I'm looking for the most efficient way to calculate the minimum number of bytes needed to store an integer without losing precision.
e.g.
int: 10 = 1 byte
int: 257 = 2 bytes;
int: 18446744073709551615 (UINT64_MAX) = 8 bytes;
Thanks
P.S. This is for a hash functions which will be called many millions of times
Also the byte sizes don't have to be a power of two
The fastest solution seems to one based on tronics answer:
int bytes;
if (hash <= UINT32_MAX)
{
if (hash < 16777216U)
{
if (hash <= UINT16_MAX)
{
if (hash <= UINT8_MAX) bytes = 1;
else bytes = 2;
}
else bytes = 3;
}
else bytes = 4;
}
else if (hash <= UINT64_MAX)
{
if (hash < 72057594000000000ULL)
{
if (hash < 281474976710656ULL)
{
if (hash < 1099511627776ULL) bytes = 5;
else bytes = 6;
}
else bytes = 7;
}
else bytes = 8;
}
The speed difference using mostly 56 bit vals was minimal (but measurable) compared to Thomas Pornin answer. Also i didn't test the solution using __builtin_clzl which could be comparable.
Use this:
int n = 0;
while (x != 0) {
x >>= 8;
n ++;
}
This assumes that x contains your (positive) value.

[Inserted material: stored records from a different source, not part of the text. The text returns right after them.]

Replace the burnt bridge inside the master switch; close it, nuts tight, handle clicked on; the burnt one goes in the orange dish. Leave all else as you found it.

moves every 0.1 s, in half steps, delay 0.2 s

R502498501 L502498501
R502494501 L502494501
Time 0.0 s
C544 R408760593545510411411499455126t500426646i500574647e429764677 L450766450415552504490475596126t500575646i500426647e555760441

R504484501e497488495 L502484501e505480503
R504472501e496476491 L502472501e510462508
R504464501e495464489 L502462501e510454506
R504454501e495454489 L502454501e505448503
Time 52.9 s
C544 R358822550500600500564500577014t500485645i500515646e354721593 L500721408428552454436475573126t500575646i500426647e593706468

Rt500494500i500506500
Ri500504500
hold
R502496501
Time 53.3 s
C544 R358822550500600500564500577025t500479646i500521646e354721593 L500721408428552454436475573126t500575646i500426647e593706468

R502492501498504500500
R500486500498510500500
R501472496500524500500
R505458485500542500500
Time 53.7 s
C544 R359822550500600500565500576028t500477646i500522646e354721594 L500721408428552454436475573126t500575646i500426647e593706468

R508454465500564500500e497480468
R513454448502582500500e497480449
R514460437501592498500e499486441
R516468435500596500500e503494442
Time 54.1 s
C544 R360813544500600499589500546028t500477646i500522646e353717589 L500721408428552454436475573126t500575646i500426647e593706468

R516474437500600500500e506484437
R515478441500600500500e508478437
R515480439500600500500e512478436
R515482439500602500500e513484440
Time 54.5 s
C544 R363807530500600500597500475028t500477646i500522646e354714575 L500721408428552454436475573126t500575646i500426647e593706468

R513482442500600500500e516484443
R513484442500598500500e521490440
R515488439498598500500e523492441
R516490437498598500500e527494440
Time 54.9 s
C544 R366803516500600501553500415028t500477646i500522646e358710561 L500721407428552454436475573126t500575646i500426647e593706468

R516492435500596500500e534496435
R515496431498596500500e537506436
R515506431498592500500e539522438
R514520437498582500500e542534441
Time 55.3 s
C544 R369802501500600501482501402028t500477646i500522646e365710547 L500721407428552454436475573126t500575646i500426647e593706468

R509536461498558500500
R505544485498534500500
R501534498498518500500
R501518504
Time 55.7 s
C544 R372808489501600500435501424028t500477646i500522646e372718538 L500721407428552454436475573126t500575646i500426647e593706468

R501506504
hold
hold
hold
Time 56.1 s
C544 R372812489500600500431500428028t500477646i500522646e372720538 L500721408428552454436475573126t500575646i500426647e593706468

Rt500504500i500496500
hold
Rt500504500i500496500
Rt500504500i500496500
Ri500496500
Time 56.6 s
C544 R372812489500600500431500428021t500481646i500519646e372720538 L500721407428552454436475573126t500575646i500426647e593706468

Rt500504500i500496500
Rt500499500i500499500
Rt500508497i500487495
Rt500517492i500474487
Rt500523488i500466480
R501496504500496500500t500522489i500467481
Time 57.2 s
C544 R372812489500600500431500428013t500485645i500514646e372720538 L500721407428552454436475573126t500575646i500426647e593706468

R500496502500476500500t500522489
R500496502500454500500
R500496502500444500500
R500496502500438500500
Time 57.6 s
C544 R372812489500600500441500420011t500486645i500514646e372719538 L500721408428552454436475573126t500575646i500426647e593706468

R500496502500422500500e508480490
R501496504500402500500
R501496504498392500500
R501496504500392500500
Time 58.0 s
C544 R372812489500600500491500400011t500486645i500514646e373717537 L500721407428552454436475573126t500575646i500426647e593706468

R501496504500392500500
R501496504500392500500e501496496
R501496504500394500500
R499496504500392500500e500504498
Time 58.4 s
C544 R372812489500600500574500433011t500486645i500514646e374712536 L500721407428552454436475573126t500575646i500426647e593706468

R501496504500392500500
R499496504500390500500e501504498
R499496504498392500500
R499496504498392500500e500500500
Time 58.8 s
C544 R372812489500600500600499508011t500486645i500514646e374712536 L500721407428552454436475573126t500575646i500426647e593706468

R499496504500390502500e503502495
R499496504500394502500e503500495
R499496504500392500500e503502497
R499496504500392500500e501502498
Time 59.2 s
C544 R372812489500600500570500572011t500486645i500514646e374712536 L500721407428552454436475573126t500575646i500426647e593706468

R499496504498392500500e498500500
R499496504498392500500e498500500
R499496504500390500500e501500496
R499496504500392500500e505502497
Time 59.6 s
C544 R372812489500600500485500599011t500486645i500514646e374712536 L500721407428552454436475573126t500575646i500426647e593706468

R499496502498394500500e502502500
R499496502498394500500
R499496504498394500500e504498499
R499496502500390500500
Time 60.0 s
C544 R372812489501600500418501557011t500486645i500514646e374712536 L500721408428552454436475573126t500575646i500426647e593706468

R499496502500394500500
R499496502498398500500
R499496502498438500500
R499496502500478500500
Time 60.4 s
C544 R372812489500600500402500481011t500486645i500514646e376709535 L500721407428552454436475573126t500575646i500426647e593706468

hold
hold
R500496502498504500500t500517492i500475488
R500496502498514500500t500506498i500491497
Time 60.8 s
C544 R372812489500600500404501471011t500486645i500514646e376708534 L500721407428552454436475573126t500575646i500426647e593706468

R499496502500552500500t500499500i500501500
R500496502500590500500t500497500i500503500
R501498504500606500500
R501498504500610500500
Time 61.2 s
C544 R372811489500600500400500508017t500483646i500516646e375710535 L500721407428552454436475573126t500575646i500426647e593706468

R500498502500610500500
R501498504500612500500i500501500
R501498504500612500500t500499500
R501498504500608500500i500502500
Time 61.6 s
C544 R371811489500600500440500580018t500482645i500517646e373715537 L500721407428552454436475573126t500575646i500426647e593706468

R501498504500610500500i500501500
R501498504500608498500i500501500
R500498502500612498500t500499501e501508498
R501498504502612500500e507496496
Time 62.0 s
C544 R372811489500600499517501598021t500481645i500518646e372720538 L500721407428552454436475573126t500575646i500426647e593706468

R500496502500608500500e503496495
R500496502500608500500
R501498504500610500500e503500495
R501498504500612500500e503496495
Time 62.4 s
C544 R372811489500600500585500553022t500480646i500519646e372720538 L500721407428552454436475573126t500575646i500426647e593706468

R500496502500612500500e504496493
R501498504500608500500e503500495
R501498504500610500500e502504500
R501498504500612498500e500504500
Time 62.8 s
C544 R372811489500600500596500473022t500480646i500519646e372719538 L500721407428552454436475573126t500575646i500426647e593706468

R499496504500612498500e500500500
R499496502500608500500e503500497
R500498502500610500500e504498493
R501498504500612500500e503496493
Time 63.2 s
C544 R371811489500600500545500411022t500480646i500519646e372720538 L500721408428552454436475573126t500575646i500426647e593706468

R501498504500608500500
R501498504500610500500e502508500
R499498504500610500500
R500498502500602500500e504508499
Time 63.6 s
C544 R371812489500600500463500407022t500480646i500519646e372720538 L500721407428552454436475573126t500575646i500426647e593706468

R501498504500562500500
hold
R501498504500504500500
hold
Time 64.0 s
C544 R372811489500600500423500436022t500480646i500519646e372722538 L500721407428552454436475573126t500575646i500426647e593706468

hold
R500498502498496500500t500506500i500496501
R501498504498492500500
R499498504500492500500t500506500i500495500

Note that zero will be declared encodable as no byte at all. Also, most variable-size encodings need some length field or terminator to know where encoding stops in a file or stream (usually, when you encode an integer and mind about size, then there is more than one integer in your encoded object).
You need just two simple ifs if you are interested on the common sizes only. Consider this (assuming that you actually have unsigned values):
if (val < 0x10000) {
if (val < 0x100) // 8 bit
else // 16 bit
} else {
if (val < 0x100000000L) // 32 bit
else // 64 bit
}
Should you need to test for other sizes, choosing a middle point and then doing nested tests will keep the number of tests very low in any case. However, in that case making the testing a recursive function might be a better option, to keep the code simple. A decent compiler will optimize away the recursive calls so that the resulting code is still just as fast.
Assuming a byte is 8 bits, to represent an integer x you need [log2(x) / 8] + 1 bytes where [x] = floor(x).
Ok, I see now that the byte sizes aren't necessarily a power of two. Consider the byte sizes b. The formula is still [log2(x) / b] + 1.
Now, to calculate the log, either use lookup tables (best way speed-wise) or use binary search, which is also very fast for integers.
The function to find the position of the first '1' bit from the most significant side (clz or bsr) is usually a simple CPU instruction (no need to mess with log2), so you could divide that by 8 to get the number of bytes needed. In gcc, there's __builtin_clz for this task:
#include <limits.h>
int bytes_needed(unsigned long long x) {
int bits_needed = sizeof(x)*CHAR_BIT - __builtin_clzll(x);
if (bits_needed == 0)
return 1;
else
return (bits_needed + 7) / 8;
}
(On MSVC you would use the _BitScanReverse intrinsic.)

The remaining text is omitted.